Tahukah anda jika uang anda bisa habis jika tidak punya tata kelola gudang yang baik ?
Gudang biasa dipakai untuk menyimpan barang persediaan atau stok sebelum dijual. Semakin maju bisnis anda macam dan jenis stok makin banyak. BIsa dibayangkan kalau anda punya bisnis mini market. Etalase anda adalah gudang anda.
Untuk mengisi stok dalam gudang tentu perlu uang. Anda pasti ingin uang anda segera kembali dengan keuntungan. Nah, bagaimana jika stok anda tidak laku terjual. Sementara jenis stok lain sudah habis dan keuntungannya belum cukup untuk membeli barang yang sama dengan jumlah yang cukup.
Saya melihat kasus gudang ini makin kritis jika bisnis harus menyimpan barang tidak tahan lama seperti makanan, buah, sayur mayur dan barang lain yang punya kedaluarsa. Jika tidak laku terjual dan lewat tempo kedaluarsa, uang anda langsung hilang.
Sangat penting untuk punya sistem tata kelola gudang atau inventory yang baik. 8 cara sistem inventory yang bisa anda lakukan adalah ;
- Set Stok Level
Tentukan jumlah minimum barang dalam gudang. Cermati jejak penjualan anda. Hati hati jika jumlah barang sangat jauh melebihi jumlah stok minimum - FIFO
Barang yang lebih dulu masuk gudang harus lebih dulu keluar. Sangat penting jika gudang anda berisi barang yang tidak tahan lama. Pastikan menata barang dengan baik sehingga mudah untuk mengambil dan menempatkan barang baru - Bina Hubungan Supplier
Kerja sama dan komunikasi bisnis dengan supplier membantu proses pengadaan barang dalam gudang. Bahkan ada bisnis yang menyewa gudang supplier demi kelancaran distribusi - Rencana Kejadian Darurat
Antisipasi posisi dan mekanisme tata gudang ketika bisnis alami keadaan luar biasa atau darurat seperti; - Ada lonjakan penjualan... bisnis anda laku keras
- Cash flow anda kering, sehingga tidak sanggup membeli stok
- Gudang terlalu kecil sehingga tidak bisa atasi kondisi laku keras
- Suplier kehabisan stok
- Pabrik hentikan produksi tanpa pemberitahuan
- Audit Rutin
Lakukan audit secara berkala terhadap proses tata kelola gudang dan jumlah barang dalam gudang.
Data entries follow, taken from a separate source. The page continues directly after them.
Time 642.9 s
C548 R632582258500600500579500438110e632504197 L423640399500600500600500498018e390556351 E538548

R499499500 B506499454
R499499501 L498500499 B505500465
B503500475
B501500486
Banyak cara bisa dilakukan misalnya; - Stok opname atau menghitung kembali jumlah seluruh macam barang. Biasa ini dilakukan setahun sekali. Dengan sistem komputer untuk inventory stok opname kini bisa dilakukan lebih sering sehingga informasi jumlah barang lebih akurat
- Uji Petik. Lakukan stok opname untuk satu atau beberapa macam barang. Lakukan secara mendadak. Operator gudang tidak perlu repot mempersiapkan upacara stok opname
- Buat siklus penghitungan barang. Jumlah barang tertentu dihitung, setelah selesai jenis barang lain dihitung, lalu barang lain.. begitu seterusnya sampai seluruh barang terhitung jumlahnya
- Hitung jumlah barang yang kritis (mahal dan susah didapat, tapi laku) lebih sering dari barang lain
- Prioritas ABC
Tentukan jenis barang penting sebagai prioritas untuk diperhatikan. Buat kelompok - A. Barang mahal tapi jarang terjual
- B. Barang dengan harga sedang tapi rekor penjualan biasa
- C. Barang murah tapi sering terjual
- Resiko kelompok A lebih besar sehingga harus lebih sering dicermati
- Resiko kelompok C lebih kecil jadi bisa terlewati
- Kelompok B di antaranya
- Forecast
Salah satu proses tata kelola gudang adalah memperkirakan kebutuhan atau forecast demand. Anda bisa dapat info ini dari jejak penjualan. Secara statistik forecast bisa diperhitungkan - Dropshipping
Cara terbaru untuk menghemat biaya gudang dan mengurangi kepusingan mengelola gudang adalah melakukan dropshipping. Barang tidak perlu anda simpan dalam gudang karena anda bisa pesan agar barang dikirim langsung ke pelanggan dari supplier.Jika anda punya banyak outlet dan banyak gudang, cara dropship juga bisa membantu permasalahan logistik anda. Dengan kata lain anda menyewa gudang supplier untuk bisnis anda.